Built into the people and the land seems to be some
belief that healing comes from herbs and rituals,
rather than syringes. And so the hospital is a place
for tourists and those who are in no fit state to
argue.
The building itself
sits uneasily in the swamps, a crumbling neo-classical
temple to science and Grecian ideals, a long history
of repairs rather than investment behind it. The
frontage looks much as it did when it was first
built, save the hundred or so years the swamp has
had to intrude on it. Dotted around the building,
growing out it like fungus on a tree, are newer
additions that make almost no attempt to be sympathetic
to the original architecture, 1950's and 1970's
pre-fabricated constructions bolted on where ever
they were needed.
The inside is much
like that of hospitals everywhere. The clinical
white corridors twist and turn, rooms and wards
budding off them as they make their way between
stairwells.

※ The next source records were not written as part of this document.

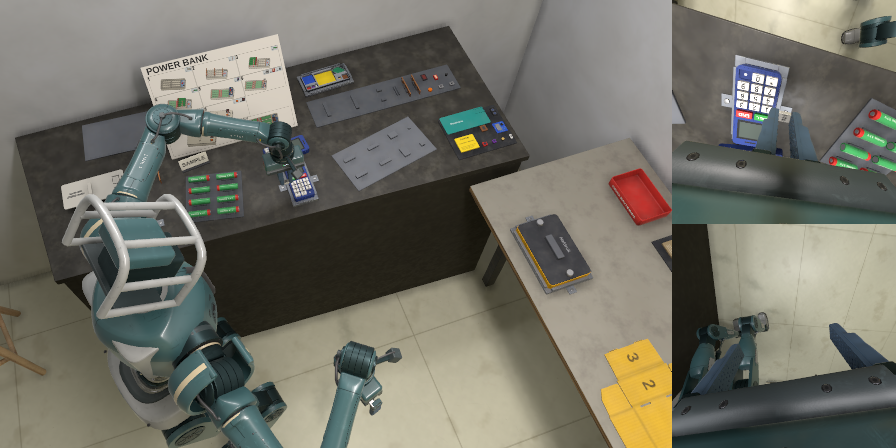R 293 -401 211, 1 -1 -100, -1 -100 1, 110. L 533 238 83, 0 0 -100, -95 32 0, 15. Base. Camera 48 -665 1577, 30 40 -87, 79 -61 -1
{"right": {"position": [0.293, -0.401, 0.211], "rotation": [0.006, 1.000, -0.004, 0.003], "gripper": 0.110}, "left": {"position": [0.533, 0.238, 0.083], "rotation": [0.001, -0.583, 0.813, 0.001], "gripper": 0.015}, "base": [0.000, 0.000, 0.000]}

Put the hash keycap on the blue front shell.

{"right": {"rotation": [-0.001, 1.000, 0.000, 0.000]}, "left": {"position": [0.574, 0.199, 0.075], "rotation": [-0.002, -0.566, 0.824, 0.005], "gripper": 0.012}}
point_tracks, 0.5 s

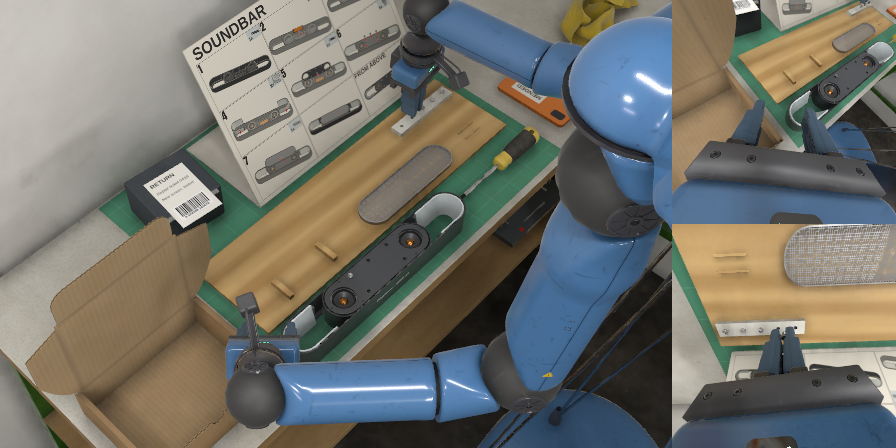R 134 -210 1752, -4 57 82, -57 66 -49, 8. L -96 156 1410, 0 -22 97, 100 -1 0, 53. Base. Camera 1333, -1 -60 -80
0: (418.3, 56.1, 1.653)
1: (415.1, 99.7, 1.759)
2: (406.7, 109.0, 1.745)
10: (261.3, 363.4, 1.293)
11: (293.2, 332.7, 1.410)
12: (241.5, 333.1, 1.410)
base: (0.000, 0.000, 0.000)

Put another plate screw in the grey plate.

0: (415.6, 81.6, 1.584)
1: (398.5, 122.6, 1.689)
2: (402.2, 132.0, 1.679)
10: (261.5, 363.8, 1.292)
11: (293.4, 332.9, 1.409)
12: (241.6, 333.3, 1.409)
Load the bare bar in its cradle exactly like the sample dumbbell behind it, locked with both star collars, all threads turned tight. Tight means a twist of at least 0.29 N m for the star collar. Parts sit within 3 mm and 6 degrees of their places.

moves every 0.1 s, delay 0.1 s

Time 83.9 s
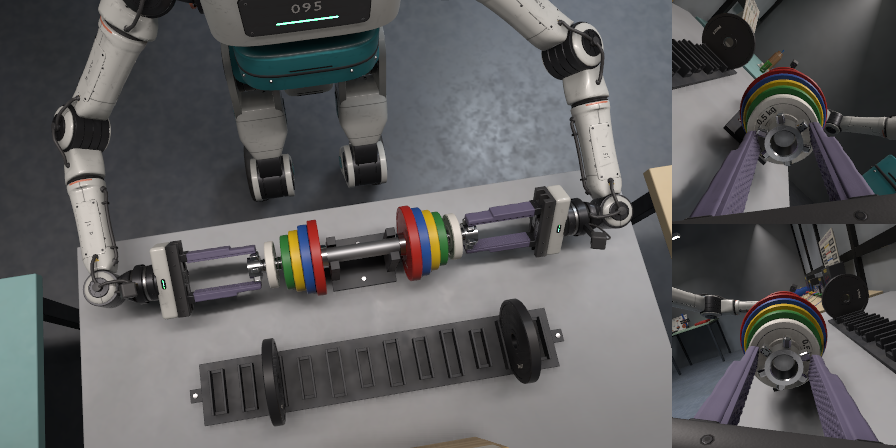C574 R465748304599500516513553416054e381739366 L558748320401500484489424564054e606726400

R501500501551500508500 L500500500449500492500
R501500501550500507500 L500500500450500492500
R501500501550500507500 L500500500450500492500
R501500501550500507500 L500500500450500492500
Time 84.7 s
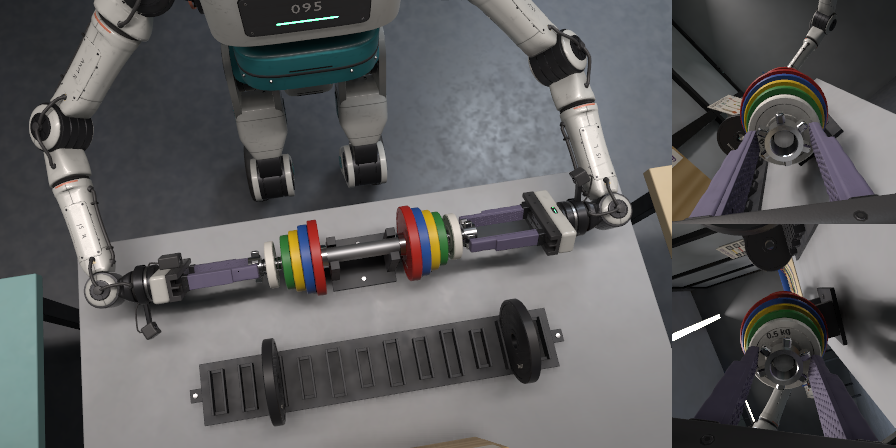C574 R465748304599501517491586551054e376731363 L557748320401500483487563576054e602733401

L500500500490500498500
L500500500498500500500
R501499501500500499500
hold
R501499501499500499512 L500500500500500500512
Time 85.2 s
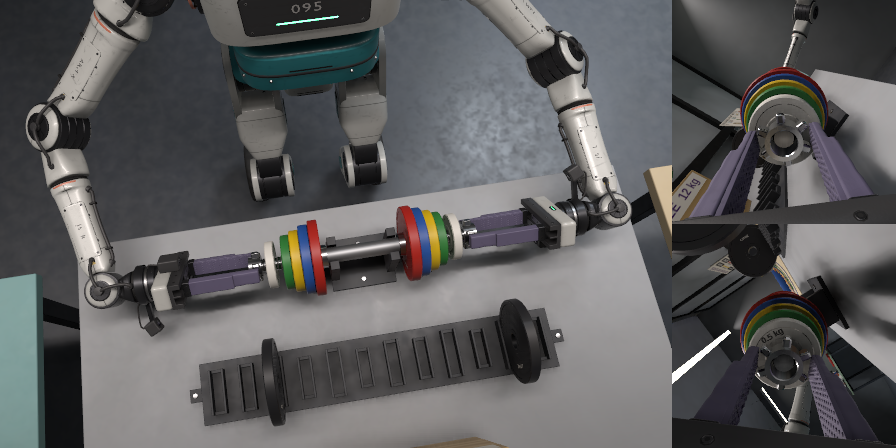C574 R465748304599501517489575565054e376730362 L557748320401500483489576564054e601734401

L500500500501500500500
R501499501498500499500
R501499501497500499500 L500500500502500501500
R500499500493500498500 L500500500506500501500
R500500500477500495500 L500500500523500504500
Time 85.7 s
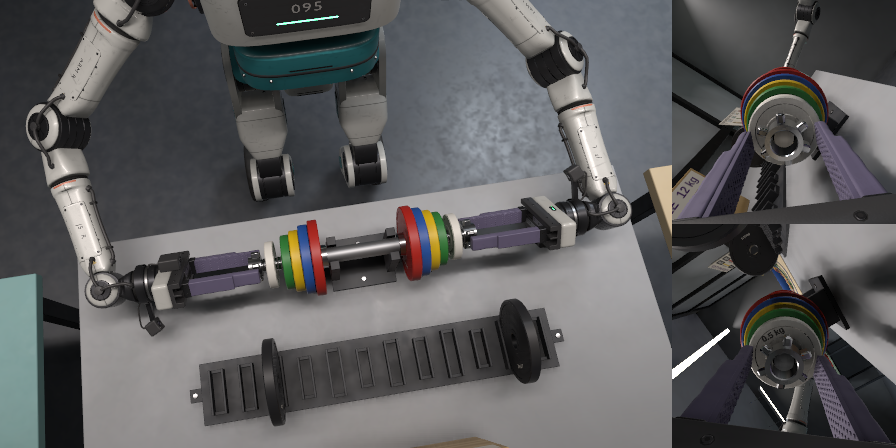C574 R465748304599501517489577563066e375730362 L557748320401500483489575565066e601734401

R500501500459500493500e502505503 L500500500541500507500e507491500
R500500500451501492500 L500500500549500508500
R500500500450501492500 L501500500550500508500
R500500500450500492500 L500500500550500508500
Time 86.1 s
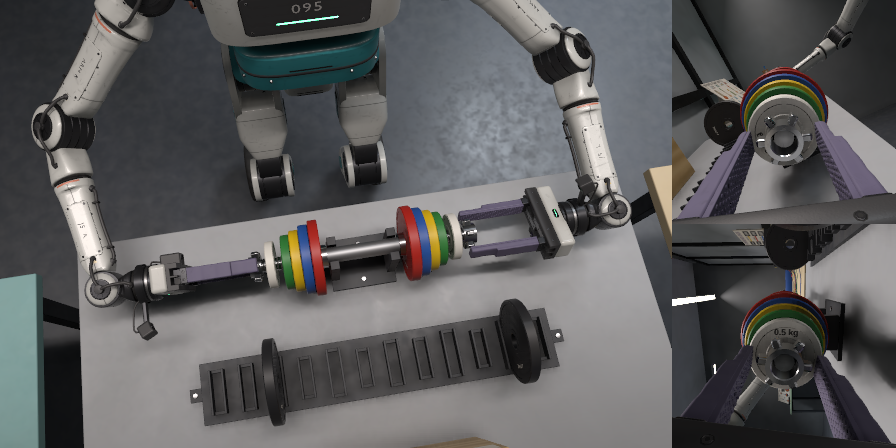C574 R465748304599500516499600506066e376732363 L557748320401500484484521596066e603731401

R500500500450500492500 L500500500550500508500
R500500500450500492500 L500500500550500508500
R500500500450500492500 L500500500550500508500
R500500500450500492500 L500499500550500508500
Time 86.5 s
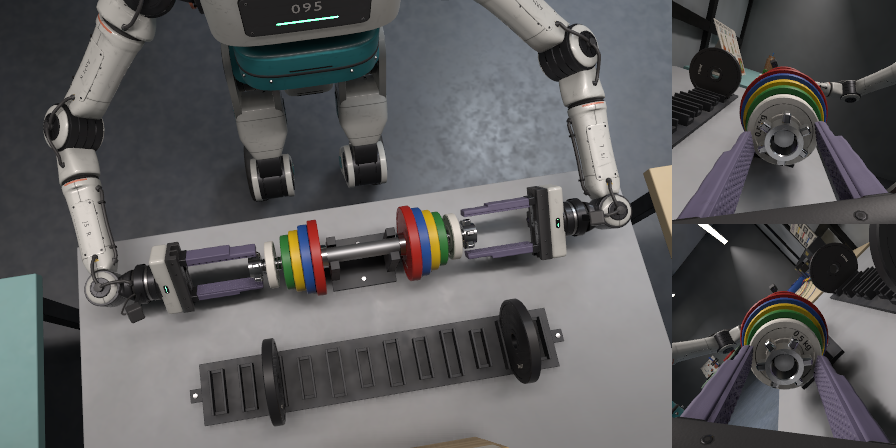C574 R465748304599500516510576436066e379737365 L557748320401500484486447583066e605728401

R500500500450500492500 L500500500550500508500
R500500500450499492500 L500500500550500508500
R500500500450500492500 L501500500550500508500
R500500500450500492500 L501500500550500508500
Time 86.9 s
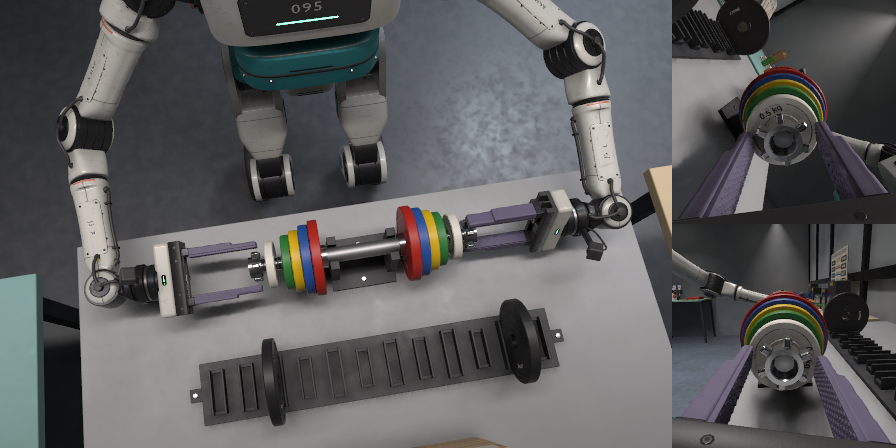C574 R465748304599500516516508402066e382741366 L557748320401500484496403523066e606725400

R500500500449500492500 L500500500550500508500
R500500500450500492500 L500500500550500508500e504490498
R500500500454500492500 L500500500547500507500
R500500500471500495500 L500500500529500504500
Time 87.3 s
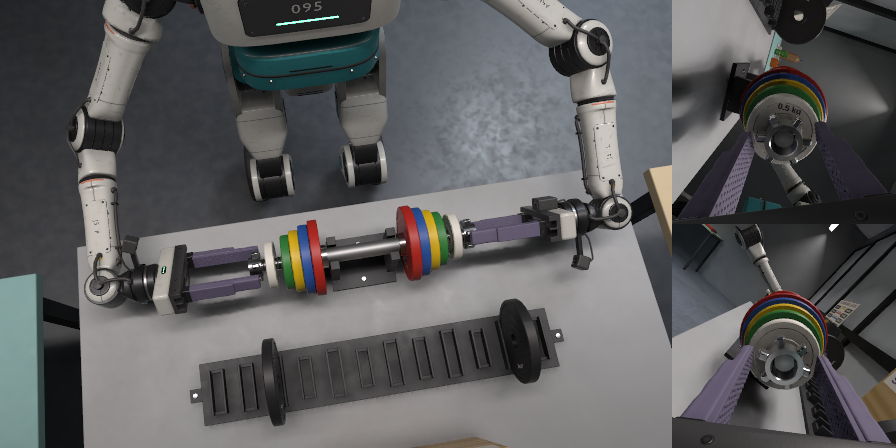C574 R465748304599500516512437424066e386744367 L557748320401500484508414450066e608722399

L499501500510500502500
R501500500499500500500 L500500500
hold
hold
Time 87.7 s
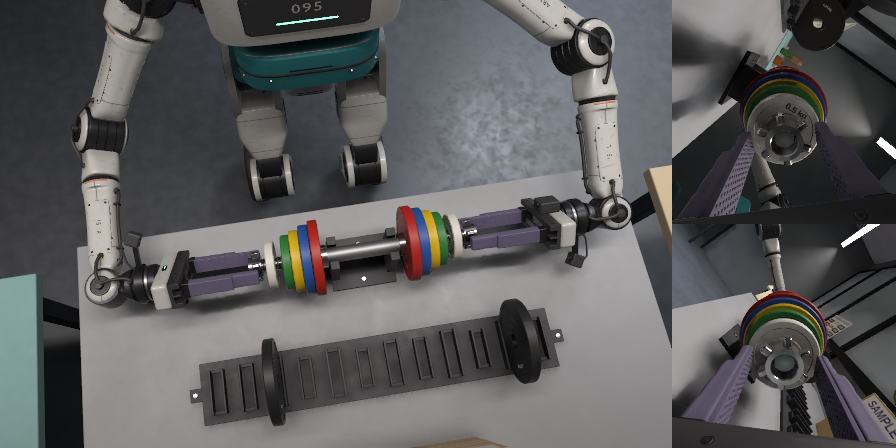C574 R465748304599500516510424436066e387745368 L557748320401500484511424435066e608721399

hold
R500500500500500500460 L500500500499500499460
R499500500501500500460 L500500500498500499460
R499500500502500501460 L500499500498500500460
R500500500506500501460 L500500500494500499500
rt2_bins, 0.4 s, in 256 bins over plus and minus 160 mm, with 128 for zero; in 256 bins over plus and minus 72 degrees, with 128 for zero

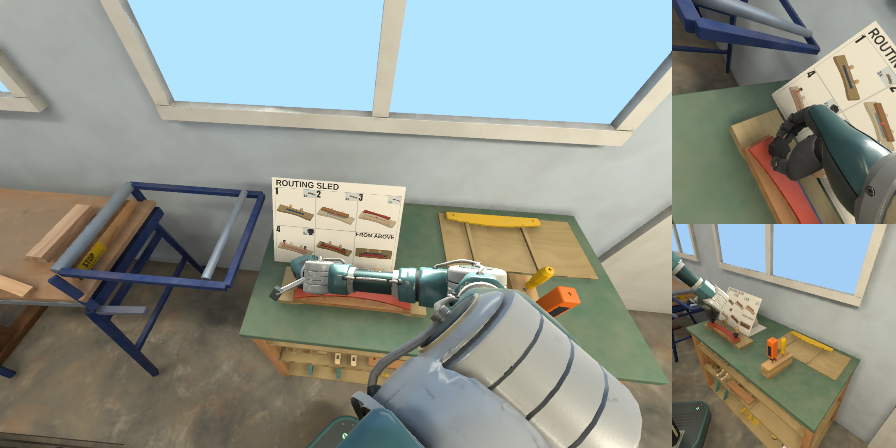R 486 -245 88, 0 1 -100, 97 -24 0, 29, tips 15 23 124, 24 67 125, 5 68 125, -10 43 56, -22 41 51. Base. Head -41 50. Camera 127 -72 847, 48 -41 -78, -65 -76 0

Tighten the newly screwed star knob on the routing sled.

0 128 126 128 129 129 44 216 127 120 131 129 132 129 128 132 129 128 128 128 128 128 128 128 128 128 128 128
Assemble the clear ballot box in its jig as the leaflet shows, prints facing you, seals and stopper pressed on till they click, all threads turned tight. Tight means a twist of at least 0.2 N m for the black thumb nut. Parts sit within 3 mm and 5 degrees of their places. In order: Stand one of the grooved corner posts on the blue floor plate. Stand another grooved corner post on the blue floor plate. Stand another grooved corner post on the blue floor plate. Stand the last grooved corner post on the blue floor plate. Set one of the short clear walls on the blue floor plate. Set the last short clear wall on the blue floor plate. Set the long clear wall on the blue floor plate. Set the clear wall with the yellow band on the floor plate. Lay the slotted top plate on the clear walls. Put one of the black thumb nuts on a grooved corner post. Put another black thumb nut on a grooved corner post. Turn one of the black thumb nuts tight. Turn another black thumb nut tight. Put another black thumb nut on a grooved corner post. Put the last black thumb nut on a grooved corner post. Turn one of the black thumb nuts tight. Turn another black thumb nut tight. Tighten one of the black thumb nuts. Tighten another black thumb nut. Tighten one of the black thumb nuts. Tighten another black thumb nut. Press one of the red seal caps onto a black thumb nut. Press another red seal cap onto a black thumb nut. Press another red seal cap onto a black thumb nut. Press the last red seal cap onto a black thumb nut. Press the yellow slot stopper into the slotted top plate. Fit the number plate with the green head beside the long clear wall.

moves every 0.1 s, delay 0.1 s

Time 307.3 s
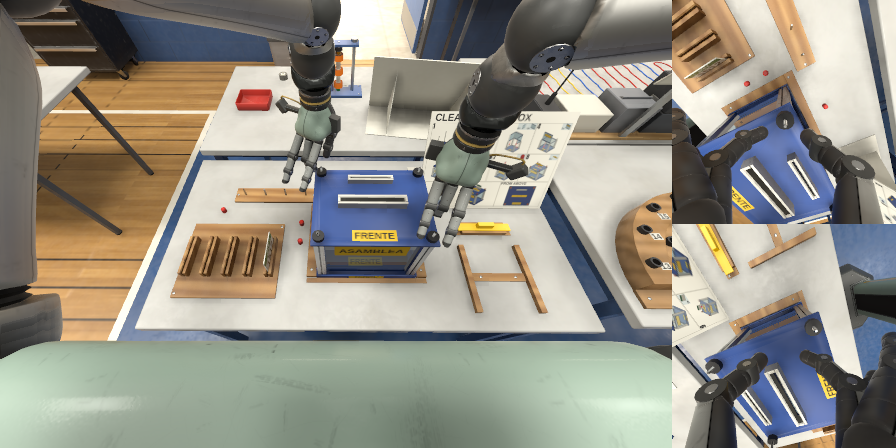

Some sections are now unsafe due to
the intrusion of the environment, and sit slowly
decaying behind closed, locked doors or plasterboard
walls.
The subterranean
basement levels hold their own mortuary and incinerator,
the chimneys coiling up inside the building and
raising to almost gothic towers above the roof,
the smoke of undefined medical waste drifting away
from them and into the air.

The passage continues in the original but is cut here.